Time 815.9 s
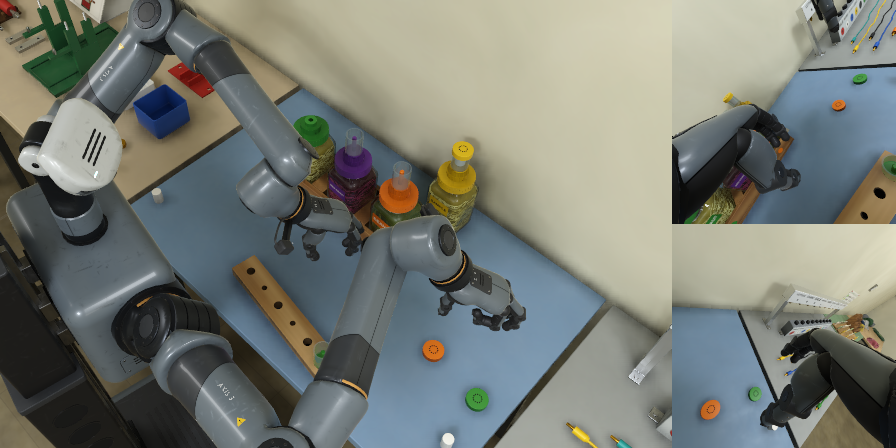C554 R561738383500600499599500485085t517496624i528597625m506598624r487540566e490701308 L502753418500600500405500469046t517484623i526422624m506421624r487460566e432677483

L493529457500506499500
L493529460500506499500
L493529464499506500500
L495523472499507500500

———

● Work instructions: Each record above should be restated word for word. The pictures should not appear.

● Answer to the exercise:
Time 815.9 s
C554 R561738383500600499599500485085t517496624i528597625m506598624r487540566e490701308 L502753418500600500405500469046t517484623i526422624m506421624r487460566e432677483

L493529457500506499500
L493529460500506499500
L493529464499506500500
L495523472499507500500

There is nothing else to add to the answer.